Over the last few months, I’ve used multiple times a pattern to collect data and store it, without infrastructure. It comes handy when you need to build a dataset by running a script on a regular basis and saving things to a file. Often, I need to scrape data from a 3rd-party website (webpage, API etc.) on a regular basis (up to multiple times per hour) and store the resulting data over time in a tabular file.
If you’ve already infrastructure in place, typically a workflow management platform like Apache Airflow, I recommend using it instead. But if your need is relatively simple and isolated, you should consider this approach.
My pattern is to leverage Git and a continuous integration platform. The cloud version of this pattern is to use GitHub and GitHub Actions. The Git repository will hold your script to fetch and store the data, and you’ll also version your tabular file (fancy name for a CSV) in it. You’ll then schedule jobs on your favourite continuous integration platform to run this script, which will take care of computing data and storing it. After this, all you need to do is to
git commit and
git push to version your data over time in the Git repository.
From here, you have:
- your code to compute data and store it;
- a continuous integration configuration file to run your code on a regular basis;
- a log of your continuous integration runs;
- a trail of tabular files, with the latest version always up to date on your
If you’re using GitHub and are okay about exposing your code and data, you can have all this for free! You’ve got access to compute and storage without thinking about infrastructure. If you don’t want to expose your code or your data, you can run this on a private repository or your own infrastructure.
Now that you have your data in a Git repository, nothing prevents you from publishing it over HTTPS or building a simple read-only API based on your files. The most simple way to do this is to leverage GitHub Pages or you can use Netlify to serve a more advanced JSON API as I’ve written before.

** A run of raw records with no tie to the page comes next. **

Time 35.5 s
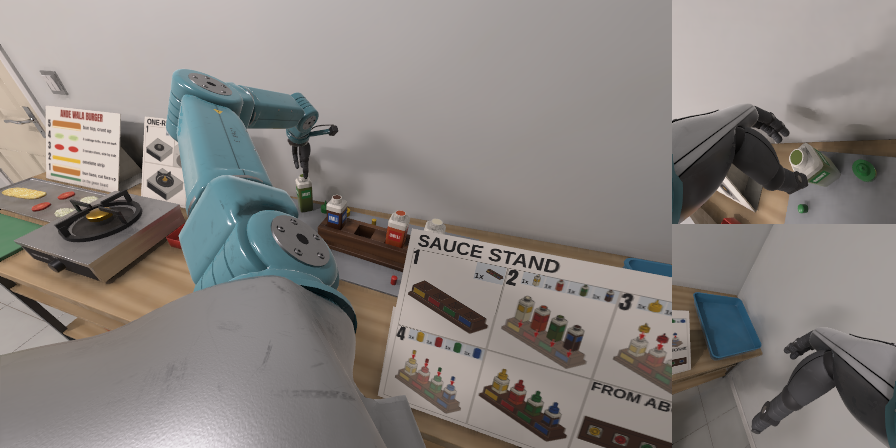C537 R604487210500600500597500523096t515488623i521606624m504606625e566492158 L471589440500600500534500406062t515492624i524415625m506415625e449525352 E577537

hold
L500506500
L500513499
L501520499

If you’re interested in this pattern and want to look at how to get this running, I’ve made recently a repository doing exactly this. A Python script fetches data from a JSON endpoint and appends the data in a CSV file. What’s valuable is the resulting time series, if you run it often and for multiple weeks. Take a look at the repository, especially the GitHub Actions workflow and the Python script.
PS: Git may need be your best choice when storing large data files. In that case, take a look at DVC – Data Version Control.